Landcare Australia chief executive, Heather Campbell, said CarbonSmart was a “brilliant concept” that may have been ahead of its time.

“We went in very early on, and developed up great capability with businesses, but didn’t fully recognise the administrative burden of such a system and the immature nature of the market.

“The administrative processes just kept changing, and the burden on the organisation was huge. One week you would go to register carbon on title, and the titles office in that State would accept it; the next week they would want them filled out in a different way.

“Add to that the fact that we are a small not-for-profit organisation, and we got to the point where we decided that continuing as a carbon broker wasn’t worth the risk it posed to Landcare Australia Limited.”

CarbonSmart did not forward sell carbon, so the broking business will wind up with all participating landholders paid up for carbon their plantings have sequestered to this point.
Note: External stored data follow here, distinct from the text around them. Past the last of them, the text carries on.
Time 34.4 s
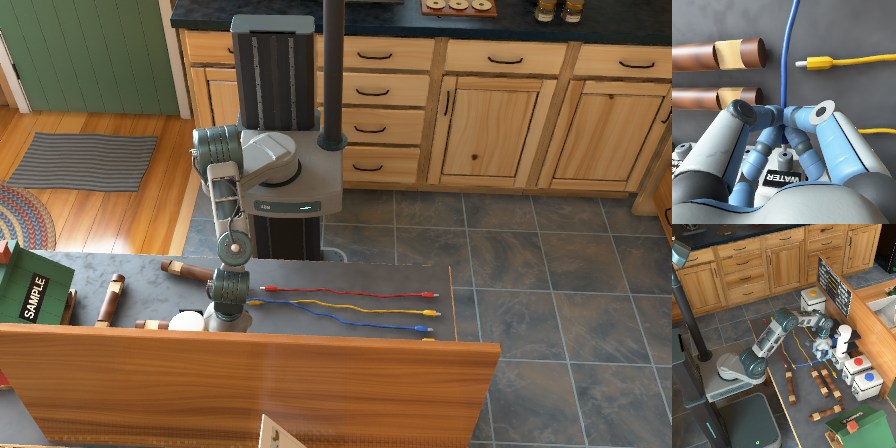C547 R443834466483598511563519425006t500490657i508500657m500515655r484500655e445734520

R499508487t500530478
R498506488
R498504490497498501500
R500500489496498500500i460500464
Ms Campbell said Landcare Australia hopes to continue to use the skills of CarbonSmart assessors as advisors, with an eye to redeploying them if the forestry offsets market gets on a more steady footing.

An architect of the CarbonSmart program, Ben Keogh, managing director of Australian Carbon Traders, said Landcare is a victim of Canberra’s policy vacuum on forestry offsets.

“CarbonSmart was set up with the best of intentions, a lot of thought and effort went into it to establish it as a long term project, and it was definitely established for the landholders’ benefit,” he said.

“Some of the people on that team worked through some extraordinarily difficult times and put in some extraordinary hours, and to see it all vapourise within a political vacuum is a disgrace.”

Policy uncertainty is wreaking havoc on businesses established in the belief that some form of emissions trading policy would now be in place.

“If we had a start date, or even a definite ‘no’, we’d know what to do,” Mr Keogh said.

“But for forestry offsets, we’ve been told it’s a ‘no’ under the voluntary scheme and ‘maybe’ under the mandatory scheme. What are we supposed to do with that?”

A former forester, Mr Keogh is doubly perplexed that the government has on the one hand delivered so much rhetoric on the need to address climate change, while on the other it has “hung out to dry” those who want to tackle the issue through trees - a proven, quantifiable technology.

“We’ve watched people with investment money just walk away. It beggars belief.”

Administrators have also been called into 10-year old carbon management company Carbon Planet, AdelaideNow reports.

Carbon Planet apparently has $5 million in debts, and has asked administrator KordaMentha Adelaide to help revive the business.

According to AdelaideNow, chief executive Dr Ross Williams and executive director Jim Johnson have blamed the Federal Government's decision to abandon the Carbon Pollution Reduction Scheme until 2013 and the global financial crisis for its trading trouble.